Though I would file some of those facts under snide conjecture instead with questionable backing, like some guy posting in a forum claiming he figured out how to read BIS mail on the BES.
I’ve got an interesting exercise. Let’s say you’re putting together a company, a hundred employees, and you want email with Exchange and BES and you’re not interested in the cloud. How much is that going to set you back?
Wow this is complicated to figure out.
For Exchange and Exchange hardware, including the basics like a UPS and a serious RAID and some other backup solution, ten grand. For Microsoft Exchange, Windows Server and per user licensing, $12K. Including what you pay an IT guy to configure it, looking at, if you believe Google’s calculator, $25K up front — for just Exchange. Annual cost associated with running that Exchange server, $22K.
Add in the BES, unless you want to cram it onto the Exchange Server’s server, let’s call that another five grand of hardware for a machine with two Xeon processors, a bunch of ram probably, a good RAID, at this point a console for your racks, an air conditioner or two, some Citrix thing to get into the servers remotely.

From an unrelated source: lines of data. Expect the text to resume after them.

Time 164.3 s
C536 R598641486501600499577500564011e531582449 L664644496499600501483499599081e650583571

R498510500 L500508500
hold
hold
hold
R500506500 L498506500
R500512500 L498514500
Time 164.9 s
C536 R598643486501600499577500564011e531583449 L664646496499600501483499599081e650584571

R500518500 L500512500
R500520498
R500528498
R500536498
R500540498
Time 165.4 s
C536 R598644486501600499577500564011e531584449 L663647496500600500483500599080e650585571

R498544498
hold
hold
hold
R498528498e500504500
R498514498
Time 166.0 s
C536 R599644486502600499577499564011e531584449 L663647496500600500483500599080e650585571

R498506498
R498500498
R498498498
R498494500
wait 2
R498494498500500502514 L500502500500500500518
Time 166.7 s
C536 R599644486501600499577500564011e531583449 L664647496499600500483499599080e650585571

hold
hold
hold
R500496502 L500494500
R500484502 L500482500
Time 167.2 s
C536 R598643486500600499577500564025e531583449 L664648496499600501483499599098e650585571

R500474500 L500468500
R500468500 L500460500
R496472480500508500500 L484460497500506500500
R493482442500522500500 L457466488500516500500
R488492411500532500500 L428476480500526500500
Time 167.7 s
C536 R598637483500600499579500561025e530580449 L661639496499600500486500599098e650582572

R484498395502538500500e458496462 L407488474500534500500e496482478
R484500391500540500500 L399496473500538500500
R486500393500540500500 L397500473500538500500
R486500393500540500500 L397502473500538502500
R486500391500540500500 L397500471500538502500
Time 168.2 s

Add on another Windows Server 2008 license.
The BES software, $3000 plus $6000 for a hundred user licenses, plus additional IT man hours to maintain it. As you hire more people, which will surely happen given the return on investment you’re guaranteed by going this route instead of the cloud, that’s a hundred bucks a license. And if you’re paranoid about security, you’d better get an above average IT guy.
As for Windows Server 2008, for which you’ll need a couple copies, if you want to figure out the cost behind that feel free to figure it out yourself in this 39 page pricing PDF from Microsoft.

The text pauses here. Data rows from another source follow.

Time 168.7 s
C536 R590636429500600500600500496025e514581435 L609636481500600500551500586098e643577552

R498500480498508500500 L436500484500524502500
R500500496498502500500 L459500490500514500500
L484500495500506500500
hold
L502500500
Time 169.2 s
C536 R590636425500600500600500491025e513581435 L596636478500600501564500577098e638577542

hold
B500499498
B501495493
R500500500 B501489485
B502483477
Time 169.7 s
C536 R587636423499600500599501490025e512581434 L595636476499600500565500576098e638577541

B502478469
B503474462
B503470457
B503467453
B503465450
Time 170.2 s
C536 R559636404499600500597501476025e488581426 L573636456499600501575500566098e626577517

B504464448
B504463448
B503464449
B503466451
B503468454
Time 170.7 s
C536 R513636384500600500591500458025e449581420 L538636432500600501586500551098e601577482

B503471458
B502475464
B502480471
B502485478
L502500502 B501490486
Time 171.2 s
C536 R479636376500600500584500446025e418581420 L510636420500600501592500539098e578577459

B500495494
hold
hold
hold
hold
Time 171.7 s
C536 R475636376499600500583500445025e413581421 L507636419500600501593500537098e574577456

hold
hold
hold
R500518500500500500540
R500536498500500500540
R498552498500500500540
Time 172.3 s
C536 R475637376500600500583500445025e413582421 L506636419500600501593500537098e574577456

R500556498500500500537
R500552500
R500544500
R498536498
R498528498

That’s a lot of IT scratch for this startup. I’m losing track of the expenses to compare to the cloud, but you could trade all that in for paying someone a grand or two up front to set up Google Apps for everyone and keep it running, several grand a year, or maybe ten grand for Office365 if that’s how you want to swing it. Takes a very good argument for the cloud not to make more sense for most businesses.
That it took me that long just to get a very vague idea of the very high costs associated with this speaks for itself.
Funny that they call it the Blackberry Enterprise Server when it doesn’t include either a server in the hardware sense or its own server-oriented operating system, you have to buy those two servers separately to run this server. Plus it’s got to piggyback off a mail server. Some server!
I hate BES.
Long live the ‘cloud’.
BB is a dying breed. Some one kill it with fire. Please.
Wow, really? I can’t install, upgrade or delete even something like twitter without having to reboot on the latest and best Blackberry phone and OS?
Well at least I have these fine AT&T apps that I won’t have to worry about uninstalling. Though I don’t know why they make them uninstallable given that no one would want to uninstall such awesome software.